Ван Алден отрывистым жестом отмел в сторону и ужас, и печаль, и соболезнования. Сцена происходила в кабинете следователя в Ницце. Кроме месье Каррежа, комиссара и Ван Алдена в комнате находился еще один человек.

— Месье Ван Алден, — сказал он, — желает действия — быстрого действия.

— О! — воскликнул комиссар, — я ещё не представил вас: месье Ван Алден — это месье Эркюль Пуаро, вы, несомненно, слышали о нем. Несмотря на то что он уже несколько лет как отошел от дел, его имя осталось символом, как имя одного из величайших сыщиков современности.

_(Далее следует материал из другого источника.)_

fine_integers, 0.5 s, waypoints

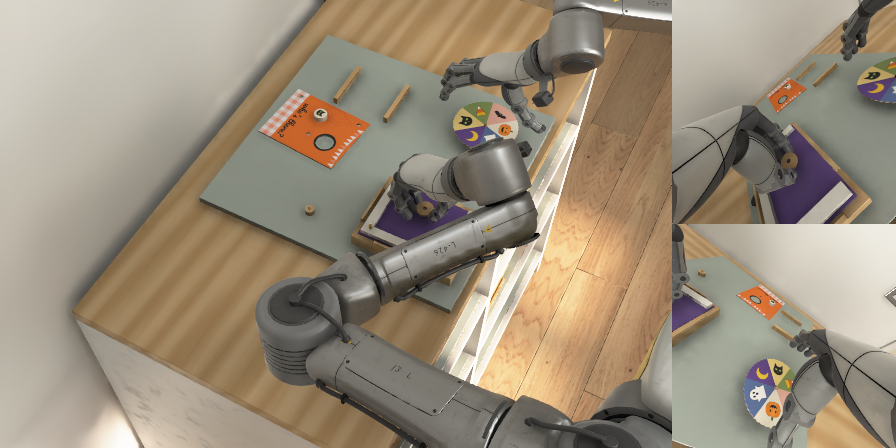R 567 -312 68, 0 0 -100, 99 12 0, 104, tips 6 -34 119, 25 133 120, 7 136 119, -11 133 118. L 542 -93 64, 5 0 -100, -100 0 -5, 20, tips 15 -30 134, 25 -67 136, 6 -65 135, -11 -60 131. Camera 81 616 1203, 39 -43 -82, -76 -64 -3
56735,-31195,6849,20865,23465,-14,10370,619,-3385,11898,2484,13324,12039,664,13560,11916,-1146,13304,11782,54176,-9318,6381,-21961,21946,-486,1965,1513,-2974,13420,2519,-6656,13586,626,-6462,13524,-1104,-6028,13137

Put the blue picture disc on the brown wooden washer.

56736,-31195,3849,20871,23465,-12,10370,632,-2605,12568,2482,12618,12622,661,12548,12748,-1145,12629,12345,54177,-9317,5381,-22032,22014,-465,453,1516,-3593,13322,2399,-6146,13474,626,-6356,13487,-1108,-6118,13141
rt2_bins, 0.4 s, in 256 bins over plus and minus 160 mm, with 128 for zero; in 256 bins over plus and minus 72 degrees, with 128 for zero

— Рад видеть вас, месье Пуаро, — сказал Ван Алден, автоматически пользуясь бессмысленной фразой, которую уже давно старался не употреблять. — Так вы уже не занимаетесь своей профессией?

— Да, это так, месье. Теперь я просто наслаждаюсь жизнью.

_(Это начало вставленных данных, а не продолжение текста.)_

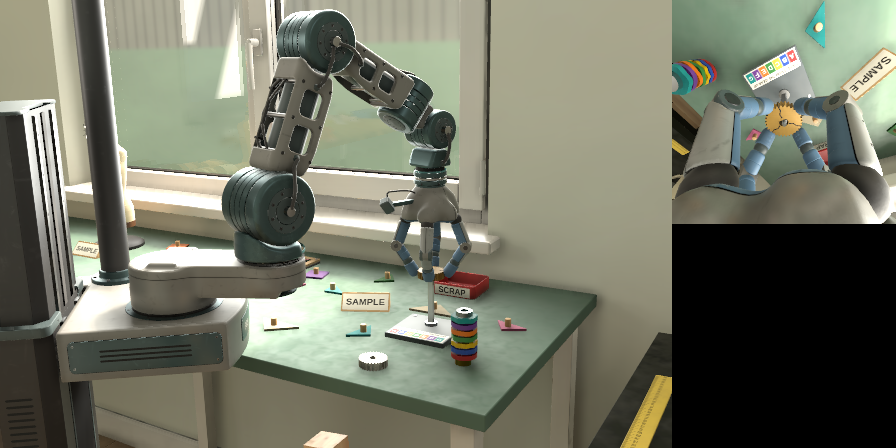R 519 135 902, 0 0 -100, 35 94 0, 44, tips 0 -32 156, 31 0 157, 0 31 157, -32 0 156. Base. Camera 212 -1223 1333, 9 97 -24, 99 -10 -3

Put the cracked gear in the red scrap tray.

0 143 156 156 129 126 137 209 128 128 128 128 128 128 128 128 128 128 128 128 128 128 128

Маленький человечек сделал напыщенный жест.

— Месье Пуаро тоже ехал в «Голубом поезде», — пояснил комиссар, — и был так добр, что согласился помочь нам в расследовании.

Миллионер испытующе посмотрел на Пуаро, а затем неожиданно сказал:

— Я очень богат, месье Пуаро. Обычно говорят, что богачи думают, будто все и вся продается. Это не так. Я в своем роде силен, а один сильный человек может попросить другого об услуге.

Пуаро быстро кивнул в знак понимания и одобрения.

— Вы очень хорошо выразились, месье Ван Алден, я в полном вашем распоряжении.

— Спасибо, — сказал Ван Алден, — я могу только заверить вас, что если когда-нибудь вы обратитесь ко мне за помощью, я не окажусь неблагодарным. А теперь — к делу, джентльмены.

— Я предлагаю допросить служанку Аду Мейсон, — сказал месье Карреж. — Она здесь? Я правильно понял?

— Да, — ответил Ван Алден, — мы взяли ее с собой, когда проезжали через Париж. Она очень расстроена смертью хозяйки, но может говорить вполне связно.

— Тогда начнем с нее, — сказал месье Карреж.

Он позвонил в колокольчик, и в комнату вошла Ада Мейсон. Она была одета в очень опрятное черное платье, кончик ее носа был слегка красен, глаза заплаканы. Она уже сменила свои серые дорожные перчатки на пару замшевых черных. Быстро и тревожно оглядев кабинет следователя, она успокоилась, заметив отца своей хозяйки. Судебный исполнитель, который гордился сердечным обхождением, тоже постарался ее ободрить. Ему помогал и Пуаро, выступавший в роли переводчика, его дружеское обхождение обнадеживало англичанку.

— Вас зовут Ада Мейсон, не так ли?

— Меня окрестили Адой Беатрисой, — уточнила Мейсон.

— Именно так. Как мы понимаем, Мейсон, случившееся было для вас тяжелым ударом?

— Да, конечно, сэр. Я была в услужении у многих леди и все оставались мной довольны. И я никогда еще не попадала в такое положение, как сейчас.

— Ну конечно, — согласился месье Карреж.

— Я читала иногда о таких вещах в воскресных газетах. А потом, я всегда считала, что эти заграничные поезда… — Она вдруг умолкла, вспомнив, что джентльмены, с которыми она беседовала, тоже были французами.

— Ну а теперь давайте уточним кое-что, — сказал месье Карреж. — Насколько я понимаю, когда вы уезжали из Лондона, вовсе не предполагалось, что вы останетесь в Париже?

— Конечно нет, сэр. Мы должны были ехать прямо в Ниццу.

— Вы когда-нибудь раньше ездили со своей хозяйкой за границу?

— Нет, сэр. Видите ли, я всего два месяца работала у нее.

— Выглядела ли она как обычно, когда вы отъезжали?